Hari ini, semuanya datang lagi, perasaan yang ia tidak tahu apa, perasaan yang tak pernah bisa ia ceritakan kepada teman-temannya, perasaan yang akhirnya selalu membuatnya menangis, perasaan yang selalu ia simpan sendiri, tak membaginya kepada yang lain karena tak pernah tahu cara memulai untuk membaginya. Perasaan yang selalu menghilang saat ia bersama teman-temannya dan perasaan yang selalu datang saat semuanya sudah tak bersamanya.

“Aku benci seperti ini.” Katanya dalam isak tangisnya.

***


Dua bulan yang lalu seseorang hadir dengan senyumannya yang indah.
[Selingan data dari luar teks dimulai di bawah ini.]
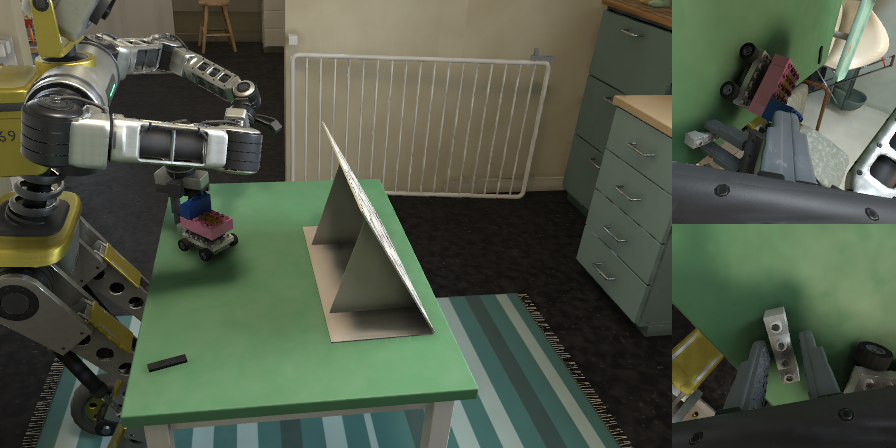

Dua bulan yang lalu Sin seperti melihat seseorang yang akan membawanya pergi dari kesendiriannya. Dua bulan yang lalu hatinya mulai ia buka, meski tak benar-benar ia buka, tetapi perlahan-lahan ia memberi celah untuk lelaki itu.

Glenn. Lelaki yang baru saja memberikan sebuah pengharapan baru untuk Sin. Lelaki yang datang secara mendadak, tanpa pernah disangka-sangka oleh Sin. Lelaki yang Sin kenal sebagai teman kampusnya. Ya, mereka adalah teman kampus. Mereka tak pernah saling sapa sebelumnya, saling bertukar canda bahkan tidak pernah saling bertukar senyum. Mereka saling acuh satu sama yang lain.
Dan hari itu, Glenn menghampiri Sin yang sedang asik membaca novelnya, membuat gadis dengan rambut yang selalu ia kuncir kuda itu bingung. Sin tidak pernah menduga sebelumnya Glenn akan menghampirinya saat itu. Tidak banyak basa-basi diantara mereka, hanya sebuah senyuman simpul diawal tatapan dan diikuti pengenalan satu sama yang lain. Hanya itu, diantara mereka.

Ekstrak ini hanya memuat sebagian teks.